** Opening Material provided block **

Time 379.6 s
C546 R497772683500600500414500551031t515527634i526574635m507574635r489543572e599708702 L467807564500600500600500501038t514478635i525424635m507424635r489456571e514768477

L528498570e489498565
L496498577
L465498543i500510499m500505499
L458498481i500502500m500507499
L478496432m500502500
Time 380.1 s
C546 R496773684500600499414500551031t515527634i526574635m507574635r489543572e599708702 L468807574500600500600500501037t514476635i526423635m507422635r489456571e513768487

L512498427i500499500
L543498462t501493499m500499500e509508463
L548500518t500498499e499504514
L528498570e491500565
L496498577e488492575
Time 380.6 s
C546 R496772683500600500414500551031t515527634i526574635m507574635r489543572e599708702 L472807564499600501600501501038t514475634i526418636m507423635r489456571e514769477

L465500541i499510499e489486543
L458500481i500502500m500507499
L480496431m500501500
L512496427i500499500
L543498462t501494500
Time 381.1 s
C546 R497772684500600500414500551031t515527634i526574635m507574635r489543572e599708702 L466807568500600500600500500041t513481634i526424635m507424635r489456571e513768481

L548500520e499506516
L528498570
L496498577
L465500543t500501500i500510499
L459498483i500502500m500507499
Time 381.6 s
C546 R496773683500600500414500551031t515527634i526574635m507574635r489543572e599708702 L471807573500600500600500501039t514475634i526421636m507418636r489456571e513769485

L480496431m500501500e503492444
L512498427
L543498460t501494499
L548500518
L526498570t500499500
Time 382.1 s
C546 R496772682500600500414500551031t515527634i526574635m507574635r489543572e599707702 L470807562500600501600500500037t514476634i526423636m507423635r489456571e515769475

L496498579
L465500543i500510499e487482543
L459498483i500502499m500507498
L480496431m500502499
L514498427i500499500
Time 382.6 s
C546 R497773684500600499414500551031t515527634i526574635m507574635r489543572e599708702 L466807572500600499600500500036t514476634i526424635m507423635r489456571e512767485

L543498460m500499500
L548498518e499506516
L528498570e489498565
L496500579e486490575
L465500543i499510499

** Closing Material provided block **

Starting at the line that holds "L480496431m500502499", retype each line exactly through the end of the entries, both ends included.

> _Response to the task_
L480496431m500502499
L514498427i500499500
Time 382.6 s
C546 R497773684500600499414500551031t515527634i526574635m507574635r489543572e599708702 L466807572500600499600500500036t514476634i526424635m507423635r489456571e512767485

L543498460m500499500
L548498518e499506516
L528498570e489498565
L496500579e486490575
L465500543i499510499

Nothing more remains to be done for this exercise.